Does everyone have this sense of regret when it comes to their last child? With Kai, I couldn't wait to send him to preschool and for him to be more independent. Even now, I get impatient with him when he says he can't do something that I know he can. He has the power to push my buttons and get me so angry. With Tak, I'm more patient. He's still my baby and I have a hard time getting angry with him when he pulls stunts that I know are age appropriate.
Everything they say about birth order is probably true. Poor Kai bears the brunt of my parenting mistakes. Whereas Tak gets way more freedom than Kai ever did at that age.
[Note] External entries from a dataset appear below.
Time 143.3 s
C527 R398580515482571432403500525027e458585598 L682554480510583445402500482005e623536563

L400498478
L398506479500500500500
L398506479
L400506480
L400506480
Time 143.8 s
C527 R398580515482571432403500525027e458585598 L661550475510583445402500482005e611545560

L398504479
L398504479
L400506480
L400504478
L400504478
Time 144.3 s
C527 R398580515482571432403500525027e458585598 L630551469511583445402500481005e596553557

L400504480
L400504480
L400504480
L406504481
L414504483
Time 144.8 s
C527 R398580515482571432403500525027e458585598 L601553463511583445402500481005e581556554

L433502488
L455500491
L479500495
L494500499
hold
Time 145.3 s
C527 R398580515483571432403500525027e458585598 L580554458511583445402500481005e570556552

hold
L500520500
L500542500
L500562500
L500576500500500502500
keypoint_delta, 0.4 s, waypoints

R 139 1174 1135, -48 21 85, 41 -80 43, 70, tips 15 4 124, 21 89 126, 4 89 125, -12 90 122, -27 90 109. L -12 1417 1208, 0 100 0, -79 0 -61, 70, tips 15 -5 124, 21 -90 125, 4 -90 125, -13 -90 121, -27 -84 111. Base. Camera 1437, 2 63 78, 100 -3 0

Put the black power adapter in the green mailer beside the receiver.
And lately, I've been a pretty awful parent. I've been caught up in my own frustration over our new lifestyle that I've forgotten how tough it is to be four. I don't want to give Kai any sympathy over his petty frustrations when I have a plate full of bigger ones. Sigh.......
And so I'm sad. Not Heath Ledger kind of sad, but disappointed and deflated sad. And now I need to go pick my first born up from preschool. Maybe this is why some days my mom made us pudding, to assuage the mama guilt. Can't say I blame her. I really only remember the wonderful things she did for us, the pudding must've worked.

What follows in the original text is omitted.